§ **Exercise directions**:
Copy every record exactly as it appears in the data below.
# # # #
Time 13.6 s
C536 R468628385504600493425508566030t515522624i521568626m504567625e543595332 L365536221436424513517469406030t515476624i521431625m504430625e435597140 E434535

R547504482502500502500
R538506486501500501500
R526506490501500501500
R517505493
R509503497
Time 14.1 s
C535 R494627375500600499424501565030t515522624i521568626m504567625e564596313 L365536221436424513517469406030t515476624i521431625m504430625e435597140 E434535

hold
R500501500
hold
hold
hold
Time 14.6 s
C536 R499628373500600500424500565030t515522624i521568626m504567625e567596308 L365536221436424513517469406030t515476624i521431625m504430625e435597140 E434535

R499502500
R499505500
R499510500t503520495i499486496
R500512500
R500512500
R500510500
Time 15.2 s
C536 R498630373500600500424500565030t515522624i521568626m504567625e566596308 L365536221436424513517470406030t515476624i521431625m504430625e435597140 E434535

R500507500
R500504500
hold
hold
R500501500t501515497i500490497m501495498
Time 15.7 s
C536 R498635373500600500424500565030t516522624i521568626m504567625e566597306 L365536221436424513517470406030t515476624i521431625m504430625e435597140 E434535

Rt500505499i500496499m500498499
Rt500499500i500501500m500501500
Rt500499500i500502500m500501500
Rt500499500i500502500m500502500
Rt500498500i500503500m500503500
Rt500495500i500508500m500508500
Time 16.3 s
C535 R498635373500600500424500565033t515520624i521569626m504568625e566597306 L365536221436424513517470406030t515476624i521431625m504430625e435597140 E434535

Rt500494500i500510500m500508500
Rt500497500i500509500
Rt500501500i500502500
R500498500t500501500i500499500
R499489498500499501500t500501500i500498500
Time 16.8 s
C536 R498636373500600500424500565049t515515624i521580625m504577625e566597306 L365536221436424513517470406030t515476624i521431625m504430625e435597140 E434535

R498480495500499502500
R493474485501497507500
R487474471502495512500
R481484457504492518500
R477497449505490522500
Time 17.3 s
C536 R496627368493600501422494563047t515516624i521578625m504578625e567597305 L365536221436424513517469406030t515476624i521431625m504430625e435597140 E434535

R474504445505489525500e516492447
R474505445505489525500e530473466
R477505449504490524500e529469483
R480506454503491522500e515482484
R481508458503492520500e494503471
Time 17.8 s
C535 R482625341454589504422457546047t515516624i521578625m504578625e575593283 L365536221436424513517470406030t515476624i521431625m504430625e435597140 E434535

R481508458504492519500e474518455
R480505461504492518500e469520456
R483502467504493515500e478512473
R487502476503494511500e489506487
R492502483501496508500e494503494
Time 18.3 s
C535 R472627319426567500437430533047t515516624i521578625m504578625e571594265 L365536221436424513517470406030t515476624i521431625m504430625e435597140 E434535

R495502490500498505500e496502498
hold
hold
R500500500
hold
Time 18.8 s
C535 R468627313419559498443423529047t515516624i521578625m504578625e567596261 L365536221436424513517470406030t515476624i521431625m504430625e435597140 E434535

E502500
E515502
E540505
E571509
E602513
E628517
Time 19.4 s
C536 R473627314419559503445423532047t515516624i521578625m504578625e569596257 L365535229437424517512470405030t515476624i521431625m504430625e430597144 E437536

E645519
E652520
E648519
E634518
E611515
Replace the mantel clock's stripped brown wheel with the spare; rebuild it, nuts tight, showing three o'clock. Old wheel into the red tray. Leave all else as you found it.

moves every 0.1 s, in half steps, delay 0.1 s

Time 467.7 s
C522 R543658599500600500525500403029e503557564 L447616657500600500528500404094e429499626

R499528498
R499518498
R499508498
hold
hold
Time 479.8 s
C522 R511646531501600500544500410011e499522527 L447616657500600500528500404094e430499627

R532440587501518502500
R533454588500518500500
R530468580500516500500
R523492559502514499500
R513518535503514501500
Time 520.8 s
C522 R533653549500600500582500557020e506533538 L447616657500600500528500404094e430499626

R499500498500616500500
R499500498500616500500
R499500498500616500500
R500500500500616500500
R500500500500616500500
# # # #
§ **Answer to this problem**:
Time 13.6 s
C536 R468628385504600493425508566030t515522624i521568626m504567625e543595332 L365536221436424513517469406030t515476624i521431625m504430625e435597140 E434535

R547504482502500502500
R538506486501500501500
R526506490501500501500
R517505493
R509503497
Time 14.1 s
C535 R494627375500600499424501565030t515522624i521568626m504567625e564596313 L365536221436424513517469406030t515476624i521431625m504430625e435597140 E434535

hold
R500501500
hold
hold
hold
Time 14.6 s
C536 R499628373500600500424500565030t515522624i521568626m504567625e567596308 L365536221436424513517469406030t515476624i521431625m504430625e435597140 E434535

R499502500
R499505500
R499510500t503520495i499486496
R500512500
R500512500
R500510500
Time 15.2 s
C536 R498630373500600500424500565030t515522624i521568626m504567625e566596308 L365536221436424513517470406030t515476624i521431625m504430625e435597140 E434535

R500507500
R500504500
hold
hold
R500501500t501515497i500490497m501495498
Time 15.7 s
C536 R498635373500600500424500565030t516522624i521568626m504567625e566597306 L365536221436424513517470406030t515476624i521431625m504430625e435597140 E434535

Rt500505499i500496499m500498499
Rt500499500i500501500m500501500
Rt500499500i500502500m500501500
Rt500499500i500502500m500502500
Rt500498500i500503500m500503500
Rt500495500i500508500m500508500
Time 16.3 s
C535 R498635373500600500424500565033t515520624i521569626m504568625e566597306 L365536221436424513517470406030t515476624i521431625m504430625e435597140 E434535

Rt500494500i500510500m500508500
Rt500497500i500509500
Rt500501500i500502500
R500498500t500501500i500499500
R499489498500499501500t500501500i500498500
Time 16.8 s
C536 R498636373500600500424500565049t515515624i521580625m504577625e566597306 L365536221436424513517470406030t515476624i521431625m504430625e435597140 E434535

R498480495500499502500
R493474485501497507500
R487474471502495512500
R481484457504492518500
R477497449505490522500
Time 17.3 s
C536 R496627368493600501422494563047t515516624i521578625m504578625e567597305 L365536221436424513517469406030t515476624i521431625m504430625e435597140 E434535

R474504445505489525500e516492447
R474505445505489525500e530473466
R477505449504490524500e529469483
R480506454503491522500e515482484
R481508458503492520500e494503471
Time 17.8 s
C535 R482625341454589504422457546047t515516624i521578625m504578625e575593283 L365536221436424513517470406030t515476624i521431625m504430625e435597140 E434535

R481508458504492519500e474518455
R480505461504492518500e469520456
R483502467504493515500e478512473
R487502476503494511500e489506487
R492502483501496508500e494503494
Time 18.3 s
C535 R472627319426567500437430533047t515516624i521578625m504578625e571594265 L365536221436424513517470406030t515476624i521431625m504430625e435597140 E434535

R495502490500498505500e496502498
hold
hold
R500500500
hold
Time 18.8 s
C535 R468627313419559498443423529047t515516624i521578625m504578625e567596261 L365536221436424513517470406030t515476624i521431625m504430625e435597140 E434535

E502500
E515502
E540505
E571509
E602513
E628517
Time 19.4 s
C536 R473627314419559503445423532047t515516624i521578625m504578625e569596257 L365535229437424517512470405030t515476624i521431625m504430625e430597144 E437536

E645519
E652520
E648519
E634518
E611515
Replace the mantel clock's stripped brown wheel with the spare; rebuild it, nuts tight, showing three o'clock. Old wheel into the red tray. Leave all else as you found it.

moves every 0.1 s, in half steps, delay 0.1 s

Time 467.7 s
C522 R543658599500600500525500403029e503557564 L447616657500600500528500404094e429499626

R499528498
R499518498
R499508498
hold
hold
Time 479.8 s
C522 R511646531501600500544500410011e499522527 L447616657500600500528500404094e430499627

R532440587501518502500
R533454588500518500500
R530468580500516500500
R523492559502514499500
R513518535503514501500
Time 520.8 s
C522 R533653549500600500582500557020e506533538 L447616657500600500528500404094e430499626

R499500498500616500500
R499500498500616500500
R499500498500616500500
R500500500500616500500
R500500500500616500500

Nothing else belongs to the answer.